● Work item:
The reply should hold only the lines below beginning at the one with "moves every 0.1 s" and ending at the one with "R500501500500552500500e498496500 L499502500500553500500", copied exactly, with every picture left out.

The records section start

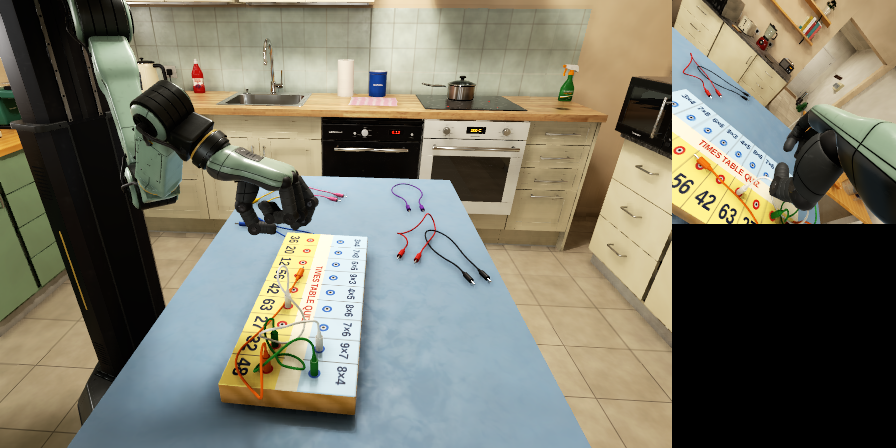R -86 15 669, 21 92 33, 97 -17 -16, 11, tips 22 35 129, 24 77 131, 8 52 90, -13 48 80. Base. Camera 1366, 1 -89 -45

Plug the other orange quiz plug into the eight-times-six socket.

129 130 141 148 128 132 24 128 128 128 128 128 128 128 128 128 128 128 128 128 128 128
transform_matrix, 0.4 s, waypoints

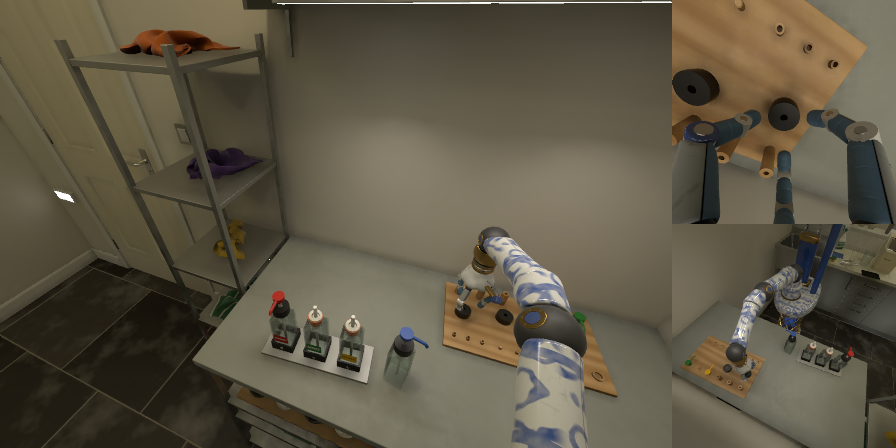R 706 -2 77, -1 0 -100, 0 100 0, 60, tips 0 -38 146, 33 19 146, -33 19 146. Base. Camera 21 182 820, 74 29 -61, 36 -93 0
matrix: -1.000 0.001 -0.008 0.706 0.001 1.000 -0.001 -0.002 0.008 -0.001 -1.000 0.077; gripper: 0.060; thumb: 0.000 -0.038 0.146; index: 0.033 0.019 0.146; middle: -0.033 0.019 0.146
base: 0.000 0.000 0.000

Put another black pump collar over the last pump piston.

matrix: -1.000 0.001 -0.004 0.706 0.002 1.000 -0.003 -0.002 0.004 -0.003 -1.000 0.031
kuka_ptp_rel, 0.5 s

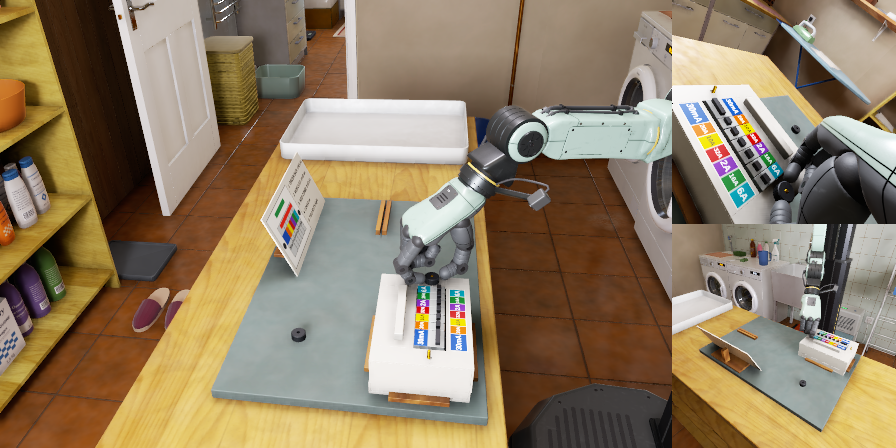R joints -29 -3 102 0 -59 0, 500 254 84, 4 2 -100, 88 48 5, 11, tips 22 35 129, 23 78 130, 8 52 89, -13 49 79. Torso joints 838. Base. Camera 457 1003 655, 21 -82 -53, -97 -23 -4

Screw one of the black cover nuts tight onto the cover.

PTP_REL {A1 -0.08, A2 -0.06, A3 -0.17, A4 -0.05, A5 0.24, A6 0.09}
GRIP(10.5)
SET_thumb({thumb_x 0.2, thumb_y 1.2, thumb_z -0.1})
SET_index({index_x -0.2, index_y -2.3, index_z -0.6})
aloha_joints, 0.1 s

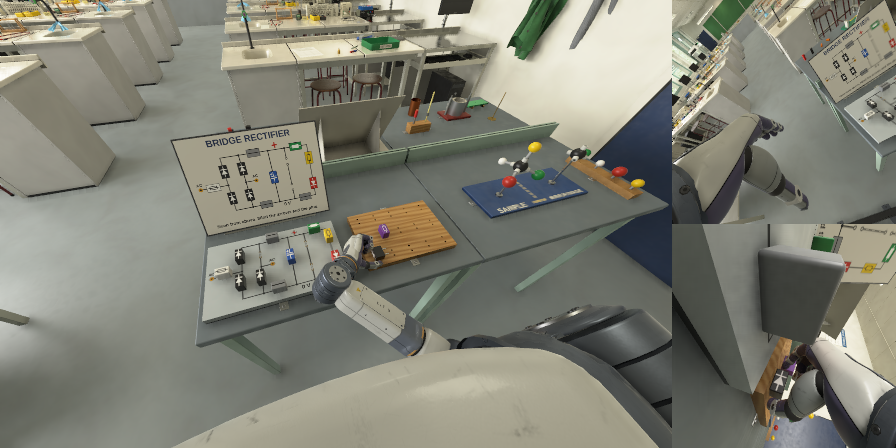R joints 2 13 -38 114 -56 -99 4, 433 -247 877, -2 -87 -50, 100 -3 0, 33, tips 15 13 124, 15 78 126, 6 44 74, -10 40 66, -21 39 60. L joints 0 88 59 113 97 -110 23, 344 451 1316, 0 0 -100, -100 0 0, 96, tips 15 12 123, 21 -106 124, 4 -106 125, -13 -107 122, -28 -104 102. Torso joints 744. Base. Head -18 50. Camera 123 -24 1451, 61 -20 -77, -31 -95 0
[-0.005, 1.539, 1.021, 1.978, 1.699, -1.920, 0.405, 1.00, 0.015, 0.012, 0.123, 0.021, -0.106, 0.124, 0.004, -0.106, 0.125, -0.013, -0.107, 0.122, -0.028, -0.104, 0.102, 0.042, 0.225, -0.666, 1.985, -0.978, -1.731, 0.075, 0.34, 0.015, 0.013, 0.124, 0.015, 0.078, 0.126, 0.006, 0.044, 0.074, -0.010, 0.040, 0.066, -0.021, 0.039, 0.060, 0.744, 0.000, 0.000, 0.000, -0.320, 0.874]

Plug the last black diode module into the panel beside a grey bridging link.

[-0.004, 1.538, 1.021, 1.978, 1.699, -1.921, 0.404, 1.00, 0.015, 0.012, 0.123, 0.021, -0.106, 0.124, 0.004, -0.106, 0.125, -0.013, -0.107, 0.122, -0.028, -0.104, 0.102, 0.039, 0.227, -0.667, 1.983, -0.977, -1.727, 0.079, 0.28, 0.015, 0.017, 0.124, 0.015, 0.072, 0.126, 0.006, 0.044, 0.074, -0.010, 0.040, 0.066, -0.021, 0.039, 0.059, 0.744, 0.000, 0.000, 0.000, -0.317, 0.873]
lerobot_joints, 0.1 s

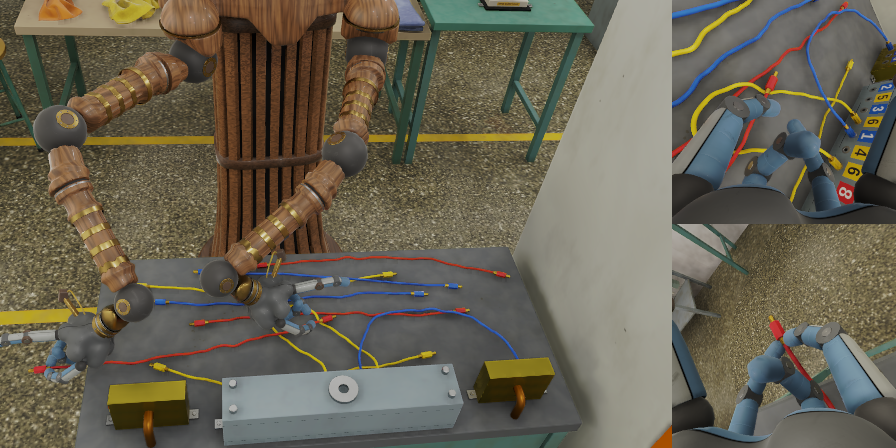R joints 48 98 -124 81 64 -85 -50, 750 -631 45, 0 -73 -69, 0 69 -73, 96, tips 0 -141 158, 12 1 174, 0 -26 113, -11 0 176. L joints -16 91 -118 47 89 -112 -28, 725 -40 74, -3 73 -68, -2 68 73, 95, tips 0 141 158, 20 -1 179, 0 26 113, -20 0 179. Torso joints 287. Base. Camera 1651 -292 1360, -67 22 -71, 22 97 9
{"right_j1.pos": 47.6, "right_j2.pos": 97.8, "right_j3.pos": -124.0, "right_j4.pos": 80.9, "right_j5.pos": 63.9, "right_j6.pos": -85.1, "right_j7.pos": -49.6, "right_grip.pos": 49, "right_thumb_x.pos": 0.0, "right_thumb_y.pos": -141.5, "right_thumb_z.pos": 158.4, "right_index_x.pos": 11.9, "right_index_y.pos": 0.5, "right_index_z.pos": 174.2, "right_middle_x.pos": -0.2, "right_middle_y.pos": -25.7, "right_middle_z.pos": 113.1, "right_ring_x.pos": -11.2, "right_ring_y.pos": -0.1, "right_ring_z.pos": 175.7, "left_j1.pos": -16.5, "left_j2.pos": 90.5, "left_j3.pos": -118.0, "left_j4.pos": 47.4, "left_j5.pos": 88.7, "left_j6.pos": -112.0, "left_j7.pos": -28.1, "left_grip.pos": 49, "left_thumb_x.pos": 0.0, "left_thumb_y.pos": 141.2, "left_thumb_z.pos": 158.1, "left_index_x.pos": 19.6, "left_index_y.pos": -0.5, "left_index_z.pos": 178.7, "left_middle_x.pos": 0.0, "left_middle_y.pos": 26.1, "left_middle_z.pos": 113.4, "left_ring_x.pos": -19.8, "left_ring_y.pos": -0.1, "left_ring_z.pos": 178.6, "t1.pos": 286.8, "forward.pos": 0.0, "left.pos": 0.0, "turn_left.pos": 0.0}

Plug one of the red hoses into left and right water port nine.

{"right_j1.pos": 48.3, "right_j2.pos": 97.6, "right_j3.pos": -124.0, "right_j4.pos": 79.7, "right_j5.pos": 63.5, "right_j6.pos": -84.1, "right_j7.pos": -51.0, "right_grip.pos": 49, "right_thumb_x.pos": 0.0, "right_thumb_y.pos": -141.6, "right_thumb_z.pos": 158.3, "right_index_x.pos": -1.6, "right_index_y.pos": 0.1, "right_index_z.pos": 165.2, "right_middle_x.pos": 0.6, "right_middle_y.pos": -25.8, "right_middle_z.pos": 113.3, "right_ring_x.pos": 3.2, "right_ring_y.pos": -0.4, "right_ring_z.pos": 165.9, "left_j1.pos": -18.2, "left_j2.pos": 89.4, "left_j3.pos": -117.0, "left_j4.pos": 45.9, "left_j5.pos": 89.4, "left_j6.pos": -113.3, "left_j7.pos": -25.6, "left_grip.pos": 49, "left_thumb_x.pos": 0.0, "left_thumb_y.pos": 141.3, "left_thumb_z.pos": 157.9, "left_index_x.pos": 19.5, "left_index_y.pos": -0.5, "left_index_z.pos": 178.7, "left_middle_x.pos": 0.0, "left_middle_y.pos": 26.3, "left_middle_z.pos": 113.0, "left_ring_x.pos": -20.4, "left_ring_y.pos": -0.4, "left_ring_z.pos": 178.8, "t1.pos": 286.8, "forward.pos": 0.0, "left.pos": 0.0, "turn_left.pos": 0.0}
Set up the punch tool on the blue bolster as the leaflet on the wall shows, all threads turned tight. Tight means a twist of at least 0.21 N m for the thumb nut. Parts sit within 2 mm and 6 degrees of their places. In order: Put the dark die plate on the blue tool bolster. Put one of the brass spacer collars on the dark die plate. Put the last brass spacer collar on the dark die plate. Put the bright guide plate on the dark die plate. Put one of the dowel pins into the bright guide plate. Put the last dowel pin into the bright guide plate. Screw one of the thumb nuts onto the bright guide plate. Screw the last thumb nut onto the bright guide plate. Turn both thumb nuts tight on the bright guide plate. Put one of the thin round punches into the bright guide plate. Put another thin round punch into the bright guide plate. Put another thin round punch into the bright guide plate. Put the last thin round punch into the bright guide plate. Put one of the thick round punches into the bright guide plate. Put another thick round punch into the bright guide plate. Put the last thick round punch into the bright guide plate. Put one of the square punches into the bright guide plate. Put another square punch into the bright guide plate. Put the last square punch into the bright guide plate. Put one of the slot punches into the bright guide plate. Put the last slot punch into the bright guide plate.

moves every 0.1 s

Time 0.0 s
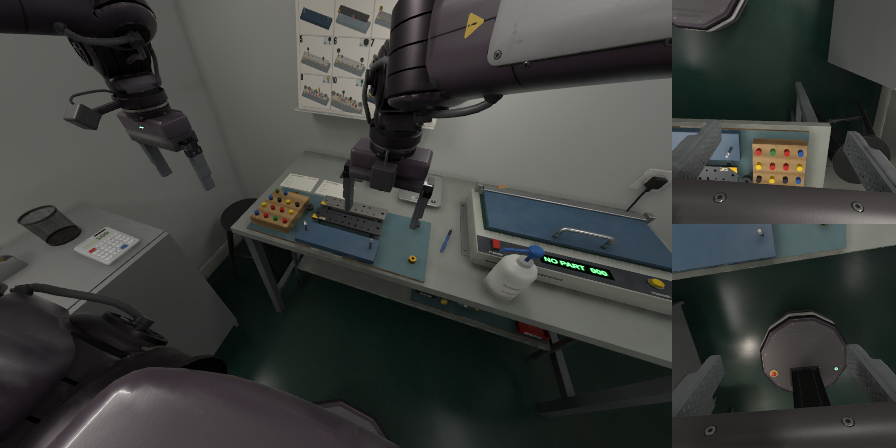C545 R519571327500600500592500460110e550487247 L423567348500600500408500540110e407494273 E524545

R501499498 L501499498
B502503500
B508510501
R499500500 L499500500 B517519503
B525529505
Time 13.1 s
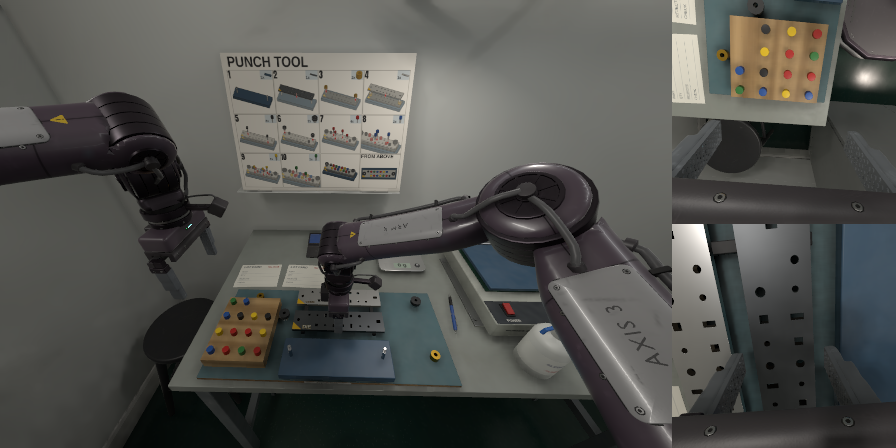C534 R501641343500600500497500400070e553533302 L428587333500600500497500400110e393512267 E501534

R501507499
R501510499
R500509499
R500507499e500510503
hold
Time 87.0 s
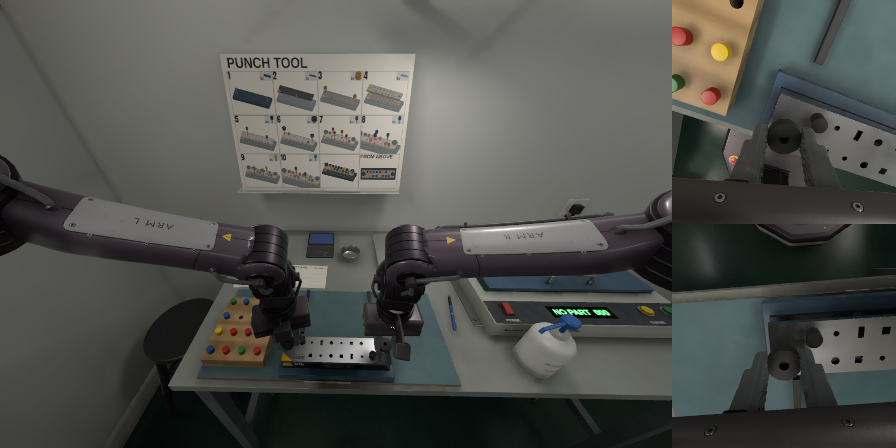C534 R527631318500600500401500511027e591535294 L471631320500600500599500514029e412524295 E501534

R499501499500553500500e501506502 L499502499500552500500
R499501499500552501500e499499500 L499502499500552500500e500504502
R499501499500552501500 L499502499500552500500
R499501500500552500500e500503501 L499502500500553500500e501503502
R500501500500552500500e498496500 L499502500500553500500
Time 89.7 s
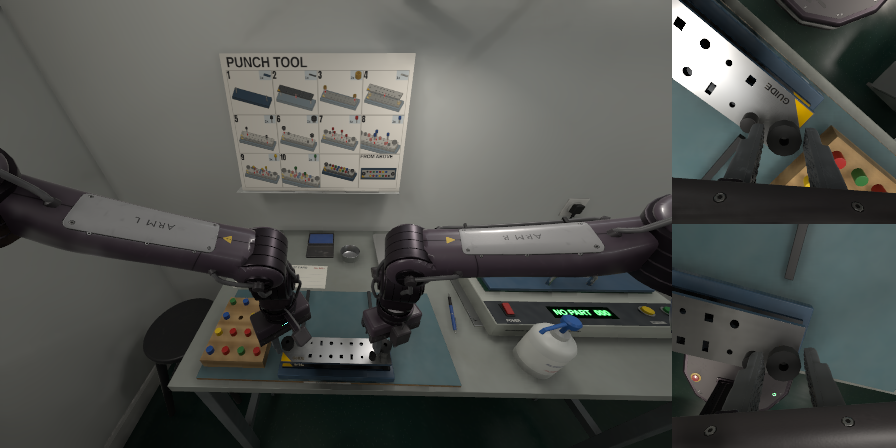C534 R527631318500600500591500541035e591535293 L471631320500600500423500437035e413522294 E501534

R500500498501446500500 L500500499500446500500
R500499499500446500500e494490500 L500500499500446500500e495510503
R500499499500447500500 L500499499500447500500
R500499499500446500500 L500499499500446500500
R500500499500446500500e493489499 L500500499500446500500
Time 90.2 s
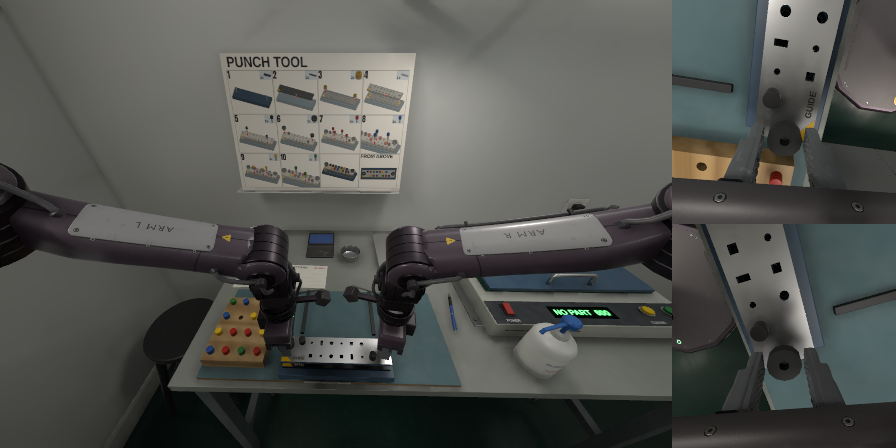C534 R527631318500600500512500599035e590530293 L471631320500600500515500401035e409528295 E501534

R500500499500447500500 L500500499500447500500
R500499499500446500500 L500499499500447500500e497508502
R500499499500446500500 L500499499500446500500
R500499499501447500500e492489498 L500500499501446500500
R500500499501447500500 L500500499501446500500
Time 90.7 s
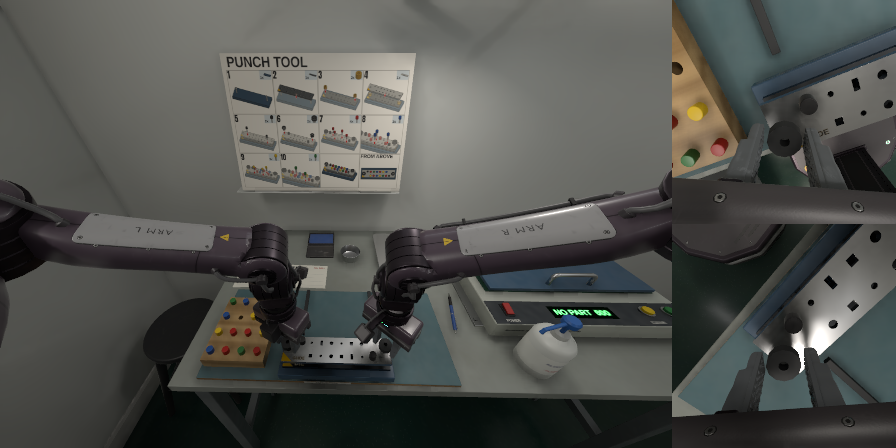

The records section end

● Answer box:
moves every 0.1 s

Time 0.0 s
C545 R519571327500600500592500460110e550487247 L423567348500600500408500540110e407494273 E524545

R501499498 L501499498
B502503500
B508510501
R499500500 L499500500 B517519503
B525529505
Time 13.1 s
C534 R501641343500600500497500400070e553533302 L428587333500600500497500400110e393512267 E501534

R501507499
R501510499
R500509499
R500507499e500510503
hold
Time 87.0 s
C534 R527631318500600500401500511027e591535294 L471631320500600500599500514029e412524295 E501534

R499501499500553500500e501506502 L499502499500552500500
R499501499500552501500e499499500 L499502499500552500500e500504502
R499501499500552501500 L499502499500552500500
R499501500500552500500e500503501 L499502500500553500500e501503502
R500501500500552500500e498496500 L499502500500553500500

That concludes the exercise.